Freshly roasted beans have no rival - they’re the epitome of what coffee can be, and the (obviously) make the most delicious coffee gifts.
- Look for this: Buy your beans from a coffee company that is transparent about when the coffee is roasted. The best case scenario is that the company roasts and ships out coffee to order.
- Avoid this: Those “best by” dates on coffee bags are always way too far in the future, which is quite deceptive. Transparent roasters use the “roasted on” date instead of “best by”, because they prioritize freshness and honesty.
Whether you buy beans from a local roaster or shop online, aim to maximize freshness and get your beans to the giftee as quickly as possible.
Read: Why Fresh Coffee Is The Best Coffee
Gift Rule #2: Find A Specialty Roaster
Don’t just go with any coffee roaster, even if their beans are freshly roasted (even the worst roasters in the world can sell freshly roasted beans).
You want to find a roaster that’s quality-focused, who’s fascinated by nuance flavors in coffee. This means you’re skipping Folger’s, of course, but it also means no bags with big, green logos.
You can often tell a specialty coffee roaster by the way they package their coffee beans. Here are a few things to look for:
- “Roasted On” dates. Like I said, this shows transparency. Bad roasters don’t really do this because it makes it harder to sell older beans.
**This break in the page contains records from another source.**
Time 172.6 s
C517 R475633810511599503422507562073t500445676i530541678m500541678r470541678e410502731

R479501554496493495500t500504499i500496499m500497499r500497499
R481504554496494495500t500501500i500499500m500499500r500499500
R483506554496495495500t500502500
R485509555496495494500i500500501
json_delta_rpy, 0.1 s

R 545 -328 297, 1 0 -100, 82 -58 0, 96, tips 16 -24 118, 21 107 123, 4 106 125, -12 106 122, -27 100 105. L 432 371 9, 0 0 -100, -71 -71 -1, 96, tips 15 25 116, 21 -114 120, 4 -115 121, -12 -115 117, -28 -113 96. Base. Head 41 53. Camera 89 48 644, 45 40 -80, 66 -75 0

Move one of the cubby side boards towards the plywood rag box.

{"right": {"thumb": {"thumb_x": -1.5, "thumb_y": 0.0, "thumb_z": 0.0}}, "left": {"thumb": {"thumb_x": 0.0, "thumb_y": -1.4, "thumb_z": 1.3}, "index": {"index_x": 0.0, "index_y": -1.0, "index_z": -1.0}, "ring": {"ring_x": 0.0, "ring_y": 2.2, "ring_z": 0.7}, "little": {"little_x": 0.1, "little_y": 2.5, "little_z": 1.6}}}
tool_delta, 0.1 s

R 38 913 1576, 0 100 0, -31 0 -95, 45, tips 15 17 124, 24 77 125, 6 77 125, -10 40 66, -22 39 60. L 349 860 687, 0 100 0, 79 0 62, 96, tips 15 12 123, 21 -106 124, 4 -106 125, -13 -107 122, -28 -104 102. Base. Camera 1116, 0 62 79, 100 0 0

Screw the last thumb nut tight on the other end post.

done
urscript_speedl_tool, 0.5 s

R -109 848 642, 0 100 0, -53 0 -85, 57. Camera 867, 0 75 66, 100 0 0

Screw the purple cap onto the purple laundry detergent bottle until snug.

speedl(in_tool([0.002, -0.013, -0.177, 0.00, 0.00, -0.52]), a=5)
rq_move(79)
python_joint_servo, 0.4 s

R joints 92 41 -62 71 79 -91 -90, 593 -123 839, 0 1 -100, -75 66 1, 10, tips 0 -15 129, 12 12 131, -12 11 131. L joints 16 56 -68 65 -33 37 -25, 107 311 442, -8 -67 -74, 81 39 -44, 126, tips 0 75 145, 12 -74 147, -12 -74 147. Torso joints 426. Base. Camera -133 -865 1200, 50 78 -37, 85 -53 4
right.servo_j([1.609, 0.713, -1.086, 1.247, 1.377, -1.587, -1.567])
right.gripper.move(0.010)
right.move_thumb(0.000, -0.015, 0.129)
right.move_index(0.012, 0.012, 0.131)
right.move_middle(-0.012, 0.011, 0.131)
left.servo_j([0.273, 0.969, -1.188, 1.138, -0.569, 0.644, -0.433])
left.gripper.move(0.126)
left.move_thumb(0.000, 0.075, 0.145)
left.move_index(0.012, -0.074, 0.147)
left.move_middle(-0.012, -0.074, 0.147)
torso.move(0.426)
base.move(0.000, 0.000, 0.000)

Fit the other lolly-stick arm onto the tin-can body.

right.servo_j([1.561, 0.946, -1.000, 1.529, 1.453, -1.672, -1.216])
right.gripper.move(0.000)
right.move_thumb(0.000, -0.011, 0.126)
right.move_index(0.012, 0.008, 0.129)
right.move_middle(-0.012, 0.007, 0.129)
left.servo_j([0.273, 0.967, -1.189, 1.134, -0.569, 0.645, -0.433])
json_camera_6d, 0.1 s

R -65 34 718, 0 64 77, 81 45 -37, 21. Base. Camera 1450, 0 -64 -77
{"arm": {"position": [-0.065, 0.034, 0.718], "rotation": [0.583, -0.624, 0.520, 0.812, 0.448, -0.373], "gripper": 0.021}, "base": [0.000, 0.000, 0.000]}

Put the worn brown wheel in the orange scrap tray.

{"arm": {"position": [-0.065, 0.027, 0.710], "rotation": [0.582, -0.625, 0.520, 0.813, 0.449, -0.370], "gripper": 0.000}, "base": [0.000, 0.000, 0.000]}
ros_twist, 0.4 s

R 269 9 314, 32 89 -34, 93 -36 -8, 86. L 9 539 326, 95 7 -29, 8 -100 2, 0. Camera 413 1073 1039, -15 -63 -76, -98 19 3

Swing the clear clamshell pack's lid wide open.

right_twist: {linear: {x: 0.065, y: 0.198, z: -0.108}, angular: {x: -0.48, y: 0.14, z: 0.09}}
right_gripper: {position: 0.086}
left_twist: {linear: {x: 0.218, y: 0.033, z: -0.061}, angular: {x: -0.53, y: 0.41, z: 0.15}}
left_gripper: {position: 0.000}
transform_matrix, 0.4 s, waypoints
Quality-focused roasters only want you to enjoy their coffee when it’s super fresh.
- Tasting notes. If the bag says mundane the coffee tastes like “chocolate, nuts, and citrus”, you may want to stay away. That’s the most generic tasting profile ever. If a roaster gets more specific and exotic (“vanilla, caramel, and tangerine”), you’re on the right track.
- Origin transparency. Roasters who buy low-grade beans don’t like to get specific about where they buy their beans. They want to keep their sources a secret. Specialty roasters, on the other hand, celebrate their partner farms (because the coffee’s so delicious).
Read: 12 Gifts For The Coffee Connoisseur
In the end, specialty coffee roasters just look and sound different.
The easiest thing to look for is a powerfully obvious passion for their beans.
Gift Rule #3: Check For Sustainable Sourcing
Don’t gift beans that come from questionable sources. If the giftee knows you found beans that were sourced sustainably and ethically they’ll feel more proud of the gift.
This means you read up on the companies you buy from.
- Do they pay a fair and empowering price for the beans?
- Do they source from environmentally conscious farms?
- Are they transparent about where their coffee comes from?
If the answers to these questions can’t easily be found on the website, something may be fishy.
Read: Fair Trade VS Direct Trade Coffee: Which Is Better For Coffee Sustainability?
Specialty coffee companies love to share how their work is creating a better world.
That often means transparent pricing, partnering with farms awarded for ethical practices, and bringing the consumer (that’s you and me) into the passion.
Keep an eye out for coffee companies that are fighting the unsustainable status quo. Buy coffee from them.
Big No-No's: Whatever You Do, Avoid These
Like I said, there is a wrong way to buy coffee. But most of us aren’t aware of that because the big corporate coffee players are really good at making us think otherwise.
Here are some things you definitely don’t want to do.
- Don’t buy beans from the supermarket. Sadly, grocery stores have an awful reputation for not caring about coffee freshness. Those bags are often weeks or months past-roast, which means the beans inside are not even close to fresh, no matter what the “best by” date says.
- Avoid buying beans weeks in advance. I get it. I like to plan ahead too. But even though you bought fresh beans, you’ll be giving stale beans. Instead, buy a bag just a couple days before the gifting - or buy a bag the same day and give the giftee a receipt saying their uber-fresh coffee will be there soon.
- Pre-ground? Yuck. Whole beans have 2-3 weeks of peak freshness. Pre-ground coffee only has 30 minutes. If your giftee doesn’t have a grinder for whole bean coffee, manual coffee grinders are very affordable and also make great gifts.